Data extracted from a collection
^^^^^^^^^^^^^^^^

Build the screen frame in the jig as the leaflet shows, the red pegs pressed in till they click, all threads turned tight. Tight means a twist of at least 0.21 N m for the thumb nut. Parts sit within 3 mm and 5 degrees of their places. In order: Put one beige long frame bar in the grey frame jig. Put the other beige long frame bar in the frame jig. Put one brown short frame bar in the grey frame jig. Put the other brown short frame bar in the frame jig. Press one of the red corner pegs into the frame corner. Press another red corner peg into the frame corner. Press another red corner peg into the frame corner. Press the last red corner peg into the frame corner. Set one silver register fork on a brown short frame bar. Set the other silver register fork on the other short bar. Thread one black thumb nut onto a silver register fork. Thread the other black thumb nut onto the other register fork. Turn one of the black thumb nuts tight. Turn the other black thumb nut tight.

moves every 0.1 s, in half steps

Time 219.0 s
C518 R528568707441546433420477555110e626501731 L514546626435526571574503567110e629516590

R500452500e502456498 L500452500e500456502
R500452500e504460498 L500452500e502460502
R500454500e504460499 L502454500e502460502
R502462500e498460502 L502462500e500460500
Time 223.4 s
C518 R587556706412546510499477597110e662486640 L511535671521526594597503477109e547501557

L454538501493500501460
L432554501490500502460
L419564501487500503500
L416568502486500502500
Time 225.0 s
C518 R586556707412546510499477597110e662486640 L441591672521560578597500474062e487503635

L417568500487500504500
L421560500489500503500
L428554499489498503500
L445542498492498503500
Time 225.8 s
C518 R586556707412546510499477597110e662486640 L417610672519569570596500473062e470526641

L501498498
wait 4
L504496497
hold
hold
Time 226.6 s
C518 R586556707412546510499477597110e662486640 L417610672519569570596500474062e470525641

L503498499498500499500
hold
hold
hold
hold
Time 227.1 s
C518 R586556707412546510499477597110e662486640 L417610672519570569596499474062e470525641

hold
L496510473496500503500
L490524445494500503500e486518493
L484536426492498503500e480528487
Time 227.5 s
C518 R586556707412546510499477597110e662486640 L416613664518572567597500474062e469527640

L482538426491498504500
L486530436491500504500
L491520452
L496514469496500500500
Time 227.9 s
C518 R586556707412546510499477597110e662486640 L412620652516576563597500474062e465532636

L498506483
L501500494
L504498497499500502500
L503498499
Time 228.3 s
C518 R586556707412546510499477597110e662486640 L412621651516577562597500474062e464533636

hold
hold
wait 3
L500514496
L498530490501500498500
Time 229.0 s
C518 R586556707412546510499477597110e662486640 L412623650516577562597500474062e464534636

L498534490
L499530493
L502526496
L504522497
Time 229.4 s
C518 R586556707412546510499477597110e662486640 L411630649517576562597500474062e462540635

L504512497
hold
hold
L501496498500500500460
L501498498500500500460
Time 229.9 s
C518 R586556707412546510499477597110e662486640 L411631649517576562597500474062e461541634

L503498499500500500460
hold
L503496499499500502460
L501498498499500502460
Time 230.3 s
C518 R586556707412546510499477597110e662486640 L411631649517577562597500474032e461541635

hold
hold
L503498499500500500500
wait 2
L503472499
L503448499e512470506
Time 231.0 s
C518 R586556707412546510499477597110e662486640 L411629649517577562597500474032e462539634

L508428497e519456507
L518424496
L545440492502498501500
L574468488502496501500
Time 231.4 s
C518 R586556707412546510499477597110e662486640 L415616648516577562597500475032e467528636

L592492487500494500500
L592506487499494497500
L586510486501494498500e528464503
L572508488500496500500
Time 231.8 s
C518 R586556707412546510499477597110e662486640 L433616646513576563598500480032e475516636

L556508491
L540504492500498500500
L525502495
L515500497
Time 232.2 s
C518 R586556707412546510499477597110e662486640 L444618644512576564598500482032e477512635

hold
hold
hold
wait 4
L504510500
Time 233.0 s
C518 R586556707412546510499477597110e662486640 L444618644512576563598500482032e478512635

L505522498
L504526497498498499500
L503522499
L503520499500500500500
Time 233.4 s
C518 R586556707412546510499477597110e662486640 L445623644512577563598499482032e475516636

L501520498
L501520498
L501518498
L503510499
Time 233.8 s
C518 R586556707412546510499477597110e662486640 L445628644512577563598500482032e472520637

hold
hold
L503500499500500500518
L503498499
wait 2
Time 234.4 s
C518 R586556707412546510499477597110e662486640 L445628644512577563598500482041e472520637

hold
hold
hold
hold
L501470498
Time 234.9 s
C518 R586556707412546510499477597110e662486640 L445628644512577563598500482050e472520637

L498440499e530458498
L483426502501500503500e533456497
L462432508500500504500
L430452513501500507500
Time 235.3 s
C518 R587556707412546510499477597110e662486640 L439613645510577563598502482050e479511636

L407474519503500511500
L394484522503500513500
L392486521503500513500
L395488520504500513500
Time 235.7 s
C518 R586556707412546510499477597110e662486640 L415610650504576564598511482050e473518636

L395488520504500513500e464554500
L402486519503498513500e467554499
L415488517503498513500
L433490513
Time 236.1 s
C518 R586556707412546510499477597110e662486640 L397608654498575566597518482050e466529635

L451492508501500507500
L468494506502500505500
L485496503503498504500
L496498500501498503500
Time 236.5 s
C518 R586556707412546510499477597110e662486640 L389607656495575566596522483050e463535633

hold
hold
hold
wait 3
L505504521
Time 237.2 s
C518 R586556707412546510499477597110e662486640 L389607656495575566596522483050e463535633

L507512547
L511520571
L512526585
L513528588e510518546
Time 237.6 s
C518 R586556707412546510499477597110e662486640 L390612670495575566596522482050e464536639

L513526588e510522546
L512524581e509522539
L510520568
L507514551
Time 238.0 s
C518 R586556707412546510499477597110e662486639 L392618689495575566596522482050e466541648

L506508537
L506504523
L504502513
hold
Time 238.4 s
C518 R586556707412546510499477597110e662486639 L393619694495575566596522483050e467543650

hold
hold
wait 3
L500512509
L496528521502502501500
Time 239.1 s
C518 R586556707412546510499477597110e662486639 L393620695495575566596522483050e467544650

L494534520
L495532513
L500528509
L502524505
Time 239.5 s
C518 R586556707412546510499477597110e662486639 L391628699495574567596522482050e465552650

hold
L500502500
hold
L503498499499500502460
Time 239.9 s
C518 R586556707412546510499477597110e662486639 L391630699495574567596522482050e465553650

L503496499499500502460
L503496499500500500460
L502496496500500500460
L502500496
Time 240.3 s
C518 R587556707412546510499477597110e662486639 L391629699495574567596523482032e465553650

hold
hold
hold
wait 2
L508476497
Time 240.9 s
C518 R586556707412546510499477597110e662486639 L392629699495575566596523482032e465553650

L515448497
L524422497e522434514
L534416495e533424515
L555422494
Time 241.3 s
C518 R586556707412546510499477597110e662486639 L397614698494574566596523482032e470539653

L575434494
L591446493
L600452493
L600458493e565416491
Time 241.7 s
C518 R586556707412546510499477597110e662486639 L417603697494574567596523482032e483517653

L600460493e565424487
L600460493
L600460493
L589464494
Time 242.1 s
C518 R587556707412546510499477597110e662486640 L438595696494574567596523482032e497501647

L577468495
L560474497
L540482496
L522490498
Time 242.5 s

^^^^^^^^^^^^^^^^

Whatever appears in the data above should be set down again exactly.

Build the screen frame in the jig as the leaflet shows, the red pegs pressed in till they click, all threads turned tight. Tight means a twist of at least 0.21 N m for the thumb nut. Parts sit within 3 mm and 5 degrees of their places. In order: Put one beige long frame bar in the grey frame jig. Put the other beige long frame bar in the frame jig. Put one brown short frame bar in the grey frame jig. Put the other brown short frame bar in the frame jig. Press one of the red corner pegs into the frame corner. Press another red corner peg into the frame corner. Press another red corner peg into the frame corner. Press the last red corner peg into the frame corner. Set one silver register fork on a brown short frame bar. Set the other silver register fork on the other short bar. Thread one black thumb nut onto a silver register fork. Thread the other black thumb nut onto the other register fork. Turn one of the black thumb nuts tight. Turn the other black thumb nut tight.

moves every 0.1 s, in half steps

Time 219.0 s
C518 R528568707441546433420477555110e626501731 L514546626435526571574503567110e629516590

R500452500e502456498 L500452500e500456502
R500452500e504460498 L500452500e502460502
R500454500e504460499 L502454500e502460502
R502462500e498460502 L502462500e500460500
Time 223.4 s
C518 R587556706412546510499477597110e662486640 L511535671521526594597503477109e547501557

L454538501493500501460
L432554501490500502460
L419564501487500503500
L416568502486500502500
Time 225.0 s
C518 R586556707412546510499477597110e662486640 L441591672521560578597500474062e487503635

L417568500487500504500
L421560500489500503500
L428554499489498503500
L445542498492498503500
Time 225.8 s
C518 R586556707412546510499477597110e662486640 L417610672519569570596500473062e470526641

L501498498
wait 4
L504496497
hold
hold
Time 226.6 s
C518 R586556707412546510499477597110e662486640 L417610672519569570596500474062e470525641

L503498499498500499500
hold
hold
hold
hold
Time 227.1 s
C518 R586556707412546510499477597110e662486640 L417610672519570569596499474062e470525641

hold
L496510473496500503500
L490524445494500503500e486518493
L484536426492498503500e480528487
Time 227.5 s
C518 R586556707412546510499477597110e662486640 L416613664518572567597500474062e469527640

L482538426491498504500
L486530436491500504500
L491520452
L496514469496500500500
Time 227.9 s
C518 R586556707412546510499477597110e662486640 L412620652516576563597500474062e465532636

L498506483
L501500494
L504498497499500502500
L503498499
Time 228.3 s
C518 R586556707412546510499477597110e662486640 L412621651516577562597500474062e464533636

hold
hold
wait 3
L500514496
L498530490501500498500
Time 229.0 s
C518 R586556707412546510499477597110e662486640 L412623650516577562597500474062e464534636

L498534490
L499530493
L502526496
L504522497
Time 229.4 s
C518 R586556707412546510499477597110e662486640 L411630649517576562597500474062e462540635

L504512497
hold
hold
L501496498500500500460
L501498498500500500460
Time 229.9 s
C518 R586556707412546510499477597110e662486640 L411631649517576562597500474062e461541634

L503498499500500500460
hold
L503496499499500502460
L501498498499500502460
Time 230.3 s
C518 R586556707412546510499477597110e662486640 L411631649517577562597500474032e461541635

hold
hold
L503498499500500500500
wait 2
L503472499
L503448499e512470506
Time 231.0 s
C518 R586556707412546510499477597110e662486640 L411629649517577562597500474032e462539634

L508428497e519456507
L518424496
L545440492502498501500
L574468488502496501500
Time 231.4 s
C518 R586556707412546510499477597110e662486640 L415616648516577562597500475032e467528636

L592492487500494500500
L592506487499494497500
L586510486501494498500e528464503
L572508488500496500500
Time 231.8 s
C518 R586556707412546510499477597110e662486640 L433616646513576563598500480032e475516636

L556508491
L540504492500498500500
L525502495
L515500497
Time 232.2 s
C518 R586556707412546510499477597110e662486640 L444618644512576564598500482032e477512635

hold
hold
hold
wait 4
L504510500
Time 233.0 s
C518 R586556707412546510499477597110e662486640 L444618644512576563598500482032e478512635

L505522498
L504526497498498499500
L503522499
L503520499500500500500
Time 233.4 s
C518 R586556707412546510499477597110e662486640 L445623644512577563598499482032e475516636

L501520498
L501520498
L501518498
L503510499
Time 233.8 s
C518 R586556707412546510499477597110e662486640 L445628644512577563598500482032e472520637

hold
hold
L503500499500500500518
L503498499
wait 2
Time 234.4 s
C518 R586556707412546510499477597110e662486640 L445628644512577563598500482041e472520637

hold
hold
hold
hold
L501470498
Time 234.9 s
C518 R586556707412546510499477597110e662486640 L445628644512577563598500482050e472520637

L498440499e530458498
L483426502501500503500e533456497
L462432508500500504500
L430452513501500507500
Time 235.3 s
C518 R587556707412546510499477597110e662486640 L439613645510577563598502482050e479511636

L407474519503500511500
L394484522503500513500
L392486521503500513500
L395488520504500513500
Time 235.7 s
C518 R586556707412546510499477597110e662486640 L415610650504576564598511482050e473518636

L395488520504500513500e464554500
L402486519503498513500e467554499
L415488517503498513500
L433490513
Time 236.1 s
C518 R586556707412546510499477597110e662486640 L397608654498575566597518482050e466529635

L451492508501500507500
L468494506502500505500
L485496503503498504500
L496498500501498503500
Time 236.5 s
C518 R586556707412546510499477597110e662486640 L389607656495575566596522483050e463535633

hold
hold
hold
wait 3
L505504521
Time 237.2 s
C518 R586556707412546510499477597110e662486640 L389607656495575566596522483050e463535633

L507512547
L511520571
L512526585
L513528588e510518546
Time 237.6 s
C518 R586556707412546510499477597110e662486640 L390612670495575566596522482050e464536639

L513526588e510522546
L512524581e509522539
L510520568
L507514551
Time 238.0 s
C518 R586556707412546510499477597110e662486639 L392618689495575566596522482050e466541648

L506508537
L506504523
L504502513
hold
Time 238.4 s
C518 R586556707412546510499477597110e662486639 L393619694495575566596522483050e467543650

hold
hold
wait 3
L500512509
L496528521502502501500
Time 239.1 s
C518 R586556707412546510499477597110e662486639 L393620695495575566596522483050e467544650

L494534520
L495532513
L500528509
L502524505
Time 239.5 s
C518 R586556707412546510499477597110e662486639 L391628699495574567596522482050e465552650

hold
L500502500
hold
L503498499499500502460
Time 239.9 s
C518 R586556707412546510499477597110e662486639 L391630699495574567596522482050e465553650

L503496499499500502460
L503496499500500500460
L502496496500500500460
L502500496
Time 240.3 s
C518 R587556707412546510499477597110e662486639 L391629699495574567596523482032e465553650

hold
hold
hold
wait 2
L508476497
Time 240.9 s
C518 R586556707412546510499477597110e662486639 L392629699495575566596523482032e465553650

L515448497
L524422497e522434514
L534416495e533424515
L555422494
Time 241.3 s
C518 R586556707412546510499477597110e662486639 L397614698494574566596523482032e470539653

L575434494
L591446493
L600452493
L600458493e565416491
Time 241.7 s
C518 R586556707412546510499477597110e662486639 L417603697494574567596523482032e483517653

L600460493e565424487
L600460493
L600460493
L589464494
Time 242.1 s
C518 R587556707412546510499477597110e662486640 L438595696494574567596523482032e497501647

L577468495
L560474497
L540482496
L522490498
Time 242.5 s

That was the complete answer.